Palestinians delay peace meeting over Israeli raid
Reuters, Ramallah
Palestinian leaders, angered by an Israeli raid that killed nine people, on Wednesday postponed talks with Israel aimed at bringing about a Middle East peace summit. In Bethlehem's Manger Square a Palestinian student choir sang and a visiting Korean pop band played to briefly lift spirits on another bleak Christmas for the town of Jesus's birth now encircled by Israeli forces. Top aides to Palestinian Prime Minister Ahmed Qurie and Israeli counterpart Ariel Sharon had been expected to meet in Jerusalem in continuing efforts to arrange a summit and revive a US-led peace "road map" battered by a resurgence of violence. "The meeting has been put off in protest at Israel's killing of Palestinians in Rafah," a Palestinian political source told Reuters, referring to Tuesday's tank and bulldozer incursion into a Gaza Strip refugee camp on the border with Egypt. Israeli officials could not be reached for comment. Israeli troops left Rafah on Wednesday after some of the fiercest clashes in two months. The army said it had uncovered an arms smuggling tunnel. Palestinian medics identified the dead as five militants, a policeman, and three bystanders.

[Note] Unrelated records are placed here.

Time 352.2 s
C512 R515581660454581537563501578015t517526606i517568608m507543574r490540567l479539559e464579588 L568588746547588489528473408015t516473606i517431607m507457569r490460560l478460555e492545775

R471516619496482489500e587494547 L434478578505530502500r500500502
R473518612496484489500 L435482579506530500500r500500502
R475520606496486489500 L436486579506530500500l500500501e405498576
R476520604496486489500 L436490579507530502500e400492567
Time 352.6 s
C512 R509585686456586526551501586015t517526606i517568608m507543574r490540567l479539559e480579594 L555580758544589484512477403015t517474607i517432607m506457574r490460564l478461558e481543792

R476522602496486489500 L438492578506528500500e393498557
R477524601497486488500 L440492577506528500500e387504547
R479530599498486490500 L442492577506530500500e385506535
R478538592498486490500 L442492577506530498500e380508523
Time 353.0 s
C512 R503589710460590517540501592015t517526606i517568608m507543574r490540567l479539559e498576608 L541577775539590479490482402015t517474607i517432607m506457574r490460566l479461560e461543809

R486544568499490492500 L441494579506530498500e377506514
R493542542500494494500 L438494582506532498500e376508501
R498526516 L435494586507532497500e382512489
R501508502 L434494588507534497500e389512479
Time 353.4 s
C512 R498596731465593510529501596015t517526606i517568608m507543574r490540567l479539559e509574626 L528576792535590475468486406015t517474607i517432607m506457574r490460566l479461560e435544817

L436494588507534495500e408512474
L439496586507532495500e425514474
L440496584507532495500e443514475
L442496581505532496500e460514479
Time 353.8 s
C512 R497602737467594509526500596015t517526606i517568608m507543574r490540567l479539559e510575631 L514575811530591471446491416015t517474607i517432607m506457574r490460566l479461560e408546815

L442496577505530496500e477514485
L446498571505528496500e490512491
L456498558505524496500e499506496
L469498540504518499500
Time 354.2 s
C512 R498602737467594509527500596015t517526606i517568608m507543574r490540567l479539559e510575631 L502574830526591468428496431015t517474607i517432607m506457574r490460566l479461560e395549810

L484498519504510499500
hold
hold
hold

The bloodshed again highlighted the failure of either side to push ahead with the road map, which has confidence-building steps meant to pave the way to a Palestinian state by 2005. In Manger Square, lights twinkled festively from a towering Christmas tree and hundreds gathered to students singing carols and Koreans playing pop tunes with dancers alongside. But the festivities, followed by midnight Mass in the ancient Church of the Nativity built over the spot where Jesus was said to have been born, were a far cry from the thousands of pilgrims who would have once packed Bethlehem for Christmas. Israel said it had eased travel restrictions in the West Bank to allow pilgrims to reach Bethlehem for Christmas. After the Rafah raid, Palestinian militants vowed renewed suicide bombings in Israel. Israel demands a Palestinian crackdown on militants as required by the road map, and has said that if the plan fails it will take unilateral steps that could cost Palestinians some of the territory they want for a state in the West Bank and Gaza.